Just like MCA, the Federal ARPA Capital projects A fund exists to build infrastructure; it’s all in the name. It does not exist to determine access versus affordability, nor does it seek to meet consumer needs through innovative technology or targeted household assistance. This dominant philosophy alone makes its “investments” more useless.

Whatever the problem, the solution for Biden, Mills and their broadband bureaucrats is to pump money into local public or quasi-public entities to build new, often duplicate, fiber-optic infrastructure. All this guarantees mismanagement and waste of public funds.
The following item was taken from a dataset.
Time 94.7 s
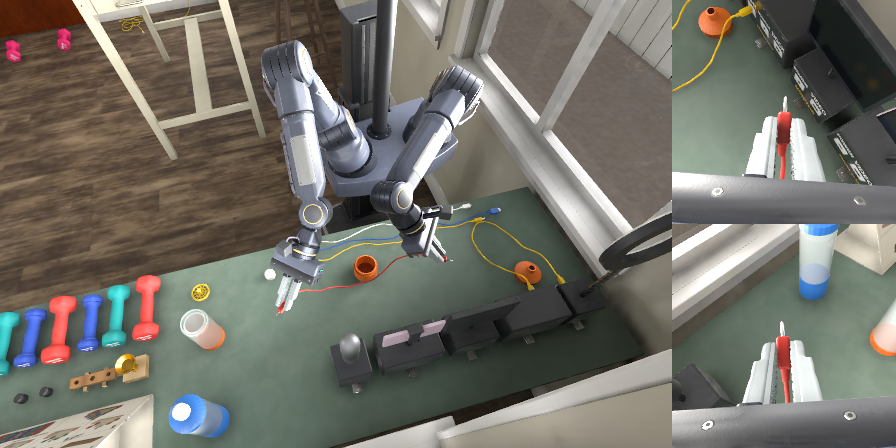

Stories abound across the country of public broadband districts that got into too much debt to provide a service few wanted to buy, even though it was funded by “cheap” municipal tax bonds.

Both Governor Mills and President Biden need to take a long look at themselves in the mirror. Does their “spend first, ask questions later” philosophy really pay off? A report by the federal Government Accountability Office (GAO) released in May 2022 accounted for more than 100 different general programs, administered by 15 different agencies, which spent $44 billion from 2015 to 2020 to fund broadband development.

The GAO called the funding program “overlapping and fragmented,” noting that millions of Americans still don’t have access to 25/3 service: 17% in rural America, compared to just 1% of those living in areas urban. Remember, these are federal expenditures only. Set aside the millions of state taxpayer-funded bonds issued each year for the same purpose.

So what is a better solution for Mainers? The state should wind up the MCA and redirect its budget to a program that provides needy households with technology-neutral vouchers to help them afford faster internet speeds. Instead of ConnectME’s distortions, private sector and federal government data would be used to understand the true extent of the infrastructure gap and avoid costly overbuilding where the FCC has already funded projects.

This bold solution would eliminate the massive bureaucracy that marked the Mills administration’s approach to closing the “digital divide” while saving taxpayers from taking on the debt of flawed and unnecessary public networks.

For a service as critical as internet access, why should Mainers allow it to be co-opted and mismanaged by the same entities that have driven up the price of other services, such as education and health care? , in recent decades? The government is not very good at many things, but it can always be counted on to waste huge amounts of other people’s money.

Consumers would be much better served by a healthier economic environment allowing private ISPs to innovate and compete for the provision of Internet services than by wasteful government spending on wasteful infrastructure.